The fears that DeChambeau would reduce Augusta to a pitch-and-putt were decidedly unfounded. In the words of its greatest exponent, six-time winner Jack Nicklaus, it is “the quintessence of a second-shot golf course.” Unlike Dustin Johnson, whose record-breaking score was built on immaculate wedge play, DeChambeau’s approaches were found wanting, no matter how short the gap into the green.

“The fact he’s making bogeys and missing greens from short distances is because his acceleration has changed,” says Schy. “I’ve asked him if he’s going to work on that, and I’ve told him, be thankful you’re one of the best putters in the world because otherwise you’d be missing a lot of cuts.

DeChambeau hits out of the tree at Augusta in 2020Getty Images
DeChambeau hits out of the tree at Augusta in 2020Getty Images

“He is starting to understand it’s about his approach shot game, it’s got to be improved and solid all the time. His idol Tiger [Woods] was the best in the game at scoring clubs. When Bryson really says it’s time to focus on that [rather than distance], I think he’ll be hard to beat…. [But] the fact is Bryson has in his head what he wants to do. At any given moment, he could have 20 different swing thoughts and he’s going to test each and every one.”

A tenth professional victory at the Arnold Palmer Invitational in March was the perfect preparation for DeChambeau’s second act at Augusta. Not one to shy away from the challenge, he has doubled down on bullish pre-tournament predictions, even if he insists he is not “trying to take down the history of the golf course... I would say par 68, if I’m really being fair to myself,” he concluded.

To some, it is provocative arrogance.

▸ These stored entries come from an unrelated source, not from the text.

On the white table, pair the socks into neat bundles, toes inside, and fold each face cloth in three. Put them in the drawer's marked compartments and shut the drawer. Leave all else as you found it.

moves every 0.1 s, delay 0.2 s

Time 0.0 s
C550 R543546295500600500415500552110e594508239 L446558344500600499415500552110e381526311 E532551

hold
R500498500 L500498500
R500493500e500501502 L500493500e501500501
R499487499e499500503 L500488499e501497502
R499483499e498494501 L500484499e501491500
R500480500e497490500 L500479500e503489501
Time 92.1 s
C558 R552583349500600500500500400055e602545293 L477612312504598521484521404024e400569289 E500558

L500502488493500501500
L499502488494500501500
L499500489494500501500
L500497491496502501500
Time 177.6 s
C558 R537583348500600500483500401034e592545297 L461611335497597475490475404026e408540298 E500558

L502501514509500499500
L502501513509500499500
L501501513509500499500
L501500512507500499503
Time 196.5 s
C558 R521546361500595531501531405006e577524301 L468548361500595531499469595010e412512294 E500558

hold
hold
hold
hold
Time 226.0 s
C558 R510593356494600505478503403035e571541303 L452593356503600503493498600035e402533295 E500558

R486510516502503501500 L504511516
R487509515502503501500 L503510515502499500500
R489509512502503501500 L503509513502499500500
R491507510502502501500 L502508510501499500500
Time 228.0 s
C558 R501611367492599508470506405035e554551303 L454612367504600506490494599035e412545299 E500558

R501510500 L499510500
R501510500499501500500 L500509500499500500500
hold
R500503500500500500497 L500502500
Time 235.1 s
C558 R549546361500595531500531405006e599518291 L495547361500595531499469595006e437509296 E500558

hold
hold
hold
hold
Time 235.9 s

It is just the result of DeChambeau’s furious pursuit of perfection; that same incessant tendency to always ask questions and test boundaries he was already exhibiting when he first walked into Schy’s academy and has fuelled him ever since, from each hair-brained idea he’s wrestled with, through pain, persistence, and the occasional haywire meltdown, to find a definite conclusion.

“I don’t think there is anyone on the tour that puts in the time, energy and commitment that Bryson does,” says Roskopf. “I’ve had guys from the tour say to me: ‘I love what Bryson is doing but I never want to work that hard’. He’s 100 per cent focused.”

“The worst thing you could ever tell Bryson is to relax,” agrees Schy. “It’s his passion for improvement. There has always been so much passion to conquer the game.”

That is exactly what the less-enamoured half of the golfing world, who resent his slugging style, fear most. The rest of us, meanwhile, wait with intrigue and more than a little awe. The answer to the final question, of whether DeChambeau can tame Augusta this time around, lies just past Amen Corner.